German Gas Utilities Ask for Early Warning System Amid Putin’s Rouble Requirement
- March 25, 2022
- Posted by: Quatro Strategies
- Category: Energy
Germany’s utilities association BDEW said the country needs an early warning system to deal with gas shortages, one day after Putin ordered gas payments from “unfriendly” countries to be received in roubles, which could increase the risk of a supply crunch and even higher prices.
Putin’s demand added to market concerns and raised doubts over Russia’s claim of being a reliable supplier regardless of geopolitical circumstances.
Putin’s demand came on Wednesday after the Western allies have cooperated on waves of sanctions against Moscow following its invasion of Ukraine.

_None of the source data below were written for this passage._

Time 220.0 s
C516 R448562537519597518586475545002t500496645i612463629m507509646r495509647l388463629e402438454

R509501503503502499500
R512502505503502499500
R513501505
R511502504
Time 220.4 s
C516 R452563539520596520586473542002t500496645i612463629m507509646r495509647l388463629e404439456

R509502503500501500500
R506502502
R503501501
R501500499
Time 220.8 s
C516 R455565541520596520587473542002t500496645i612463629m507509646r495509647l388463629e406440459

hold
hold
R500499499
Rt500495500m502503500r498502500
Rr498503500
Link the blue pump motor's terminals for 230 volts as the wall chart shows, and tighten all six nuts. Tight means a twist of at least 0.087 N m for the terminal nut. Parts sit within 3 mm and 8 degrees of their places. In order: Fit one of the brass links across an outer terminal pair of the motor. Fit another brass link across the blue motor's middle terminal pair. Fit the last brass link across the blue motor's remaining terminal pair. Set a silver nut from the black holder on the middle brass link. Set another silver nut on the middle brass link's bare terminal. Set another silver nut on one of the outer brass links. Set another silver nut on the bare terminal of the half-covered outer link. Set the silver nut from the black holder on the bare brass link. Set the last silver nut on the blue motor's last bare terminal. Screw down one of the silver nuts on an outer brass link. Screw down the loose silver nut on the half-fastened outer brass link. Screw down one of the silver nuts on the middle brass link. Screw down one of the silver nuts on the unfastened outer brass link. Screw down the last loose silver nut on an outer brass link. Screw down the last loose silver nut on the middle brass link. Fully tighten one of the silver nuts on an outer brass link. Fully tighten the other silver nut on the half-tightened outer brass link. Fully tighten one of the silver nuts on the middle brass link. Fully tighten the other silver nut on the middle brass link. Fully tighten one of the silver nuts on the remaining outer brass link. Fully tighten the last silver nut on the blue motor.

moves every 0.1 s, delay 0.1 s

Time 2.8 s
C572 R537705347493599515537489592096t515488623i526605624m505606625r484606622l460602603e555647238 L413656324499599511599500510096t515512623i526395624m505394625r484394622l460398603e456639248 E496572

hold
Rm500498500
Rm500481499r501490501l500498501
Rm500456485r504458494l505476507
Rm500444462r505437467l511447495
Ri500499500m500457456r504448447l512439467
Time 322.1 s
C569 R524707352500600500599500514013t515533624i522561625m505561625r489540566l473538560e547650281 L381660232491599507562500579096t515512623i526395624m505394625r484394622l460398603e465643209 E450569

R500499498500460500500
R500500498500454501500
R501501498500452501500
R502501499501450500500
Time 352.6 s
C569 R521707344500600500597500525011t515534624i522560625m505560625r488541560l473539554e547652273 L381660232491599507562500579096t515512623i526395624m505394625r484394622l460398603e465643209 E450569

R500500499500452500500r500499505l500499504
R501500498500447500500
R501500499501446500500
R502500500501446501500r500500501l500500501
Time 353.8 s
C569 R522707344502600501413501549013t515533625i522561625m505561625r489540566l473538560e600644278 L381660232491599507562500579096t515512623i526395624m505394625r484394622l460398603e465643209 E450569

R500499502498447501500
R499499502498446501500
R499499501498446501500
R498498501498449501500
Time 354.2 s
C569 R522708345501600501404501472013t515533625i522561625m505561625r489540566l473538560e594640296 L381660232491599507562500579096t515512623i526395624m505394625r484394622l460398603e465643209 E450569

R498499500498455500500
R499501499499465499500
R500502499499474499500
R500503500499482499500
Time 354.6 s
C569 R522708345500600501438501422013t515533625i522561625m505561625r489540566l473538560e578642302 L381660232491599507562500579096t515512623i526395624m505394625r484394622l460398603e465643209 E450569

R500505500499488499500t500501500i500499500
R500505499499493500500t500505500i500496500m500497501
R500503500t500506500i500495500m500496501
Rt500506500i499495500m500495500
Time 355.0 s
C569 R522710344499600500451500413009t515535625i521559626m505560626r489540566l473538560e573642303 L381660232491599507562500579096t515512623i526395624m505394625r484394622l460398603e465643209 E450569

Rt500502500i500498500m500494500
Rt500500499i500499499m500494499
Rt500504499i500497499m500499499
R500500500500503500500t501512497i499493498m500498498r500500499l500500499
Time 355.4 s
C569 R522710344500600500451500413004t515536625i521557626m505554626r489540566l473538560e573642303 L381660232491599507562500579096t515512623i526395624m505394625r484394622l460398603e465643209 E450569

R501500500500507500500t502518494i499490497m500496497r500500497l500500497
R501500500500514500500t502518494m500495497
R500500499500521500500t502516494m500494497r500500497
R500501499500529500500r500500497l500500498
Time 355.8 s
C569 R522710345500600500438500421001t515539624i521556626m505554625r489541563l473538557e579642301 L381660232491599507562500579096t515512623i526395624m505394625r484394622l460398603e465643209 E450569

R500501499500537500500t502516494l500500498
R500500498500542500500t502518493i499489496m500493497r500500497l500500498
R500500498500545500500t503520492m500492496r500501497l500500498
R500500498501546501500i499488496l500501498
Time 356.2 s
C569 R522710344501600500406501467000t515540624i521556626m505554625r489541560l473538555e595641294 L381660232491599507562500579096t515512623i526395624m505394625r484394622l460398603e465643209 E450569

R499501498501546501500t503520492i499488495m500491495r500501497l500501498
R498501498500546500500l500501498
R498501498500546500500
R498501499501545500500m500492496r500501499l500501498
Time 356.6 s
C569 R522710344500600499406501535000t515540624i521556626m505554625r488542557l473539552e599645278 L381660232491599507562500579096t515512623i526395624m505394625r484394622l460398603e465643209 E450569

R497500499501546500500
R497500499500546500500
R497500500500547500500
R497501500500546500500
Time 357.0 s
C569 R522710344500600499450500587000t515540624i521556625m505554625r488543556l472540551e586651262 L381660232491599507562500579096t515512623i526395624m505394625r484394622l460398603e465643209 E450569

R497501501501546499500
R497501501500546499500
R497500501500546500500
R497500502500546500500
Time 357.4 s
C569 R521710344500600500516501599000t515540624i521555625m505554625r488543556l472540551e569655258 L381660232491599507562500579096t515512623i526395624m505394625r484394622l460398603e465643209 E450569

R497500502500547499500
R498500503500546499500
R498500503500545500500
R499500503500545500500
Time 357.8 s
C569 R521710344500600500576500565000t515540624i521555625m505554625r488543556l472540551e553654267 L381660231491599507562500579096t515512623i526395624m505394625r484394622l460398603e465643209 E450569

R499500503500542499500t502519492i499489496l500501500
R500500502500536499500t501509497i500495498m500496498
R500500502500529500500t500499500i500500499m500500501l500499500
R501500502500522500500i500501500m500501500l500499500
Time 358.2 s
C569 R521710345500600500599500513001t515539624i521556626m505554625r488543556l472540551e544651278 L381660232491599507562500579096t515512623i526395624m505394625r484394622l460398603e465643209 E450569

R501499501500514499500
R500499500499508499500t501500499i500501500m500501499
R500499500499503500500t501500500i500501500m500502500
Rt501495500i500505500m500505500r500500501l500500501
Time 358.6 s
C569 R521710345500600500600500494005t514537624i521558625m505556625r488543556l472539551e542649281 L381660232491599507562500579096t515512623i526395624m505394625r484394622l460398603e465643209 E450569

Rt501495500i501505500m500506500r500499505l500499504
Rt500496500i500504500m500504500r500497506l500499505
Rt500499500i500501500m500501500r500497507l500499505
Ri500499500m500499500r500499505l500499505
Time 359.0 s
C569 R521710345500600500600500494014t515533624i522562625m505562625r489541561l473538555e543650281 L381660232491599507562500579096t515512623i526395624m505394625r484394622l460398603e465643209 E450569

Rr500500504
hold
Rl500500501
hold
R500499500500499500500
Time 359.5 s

Since Putin’s remarks, Europe’s energy sector is already facing supply concerns and the benchmark price for German gas delivery next year is up 8%, after already quadrupling over the last 12 months.
Germany, the biggest consumer of Russian gas, has been able to get shipments for more than 50 years, even during the Cold War. Russia’s gas exporter Gazprom has over 40 long term contracts with European nations.
On Thursday, BDEW, which includes Gazprom customers RWE and EnBW as members, said the government should implement an early warning system in case Russian gas deliveries are halted. The association urged German energy regulator Bundesnetzagentur to set criteria by which industries and sectors would continue to receive supply, and households are protected.
German economy minister Habeck said while the situation needs to be watched closely, there is no need for an early warning system and that supply is guaranteed.
If Putin’s requirement is concrete and serious, European customers will be faced with a dilemma: either decline to pay and risk getting no supplies or comply and pay higher prices as more favorable long term contracts get renegotiated.
Russia has not yet halted gas flows but it could increase the prices Europe pays.
Gas deliveries westwards to Europe through the Nord Stream 1 pipeline across the Baltic Sea rose slightly on Thursday, while the Yamal-Europe pipeline flowed east from Germany into Poland.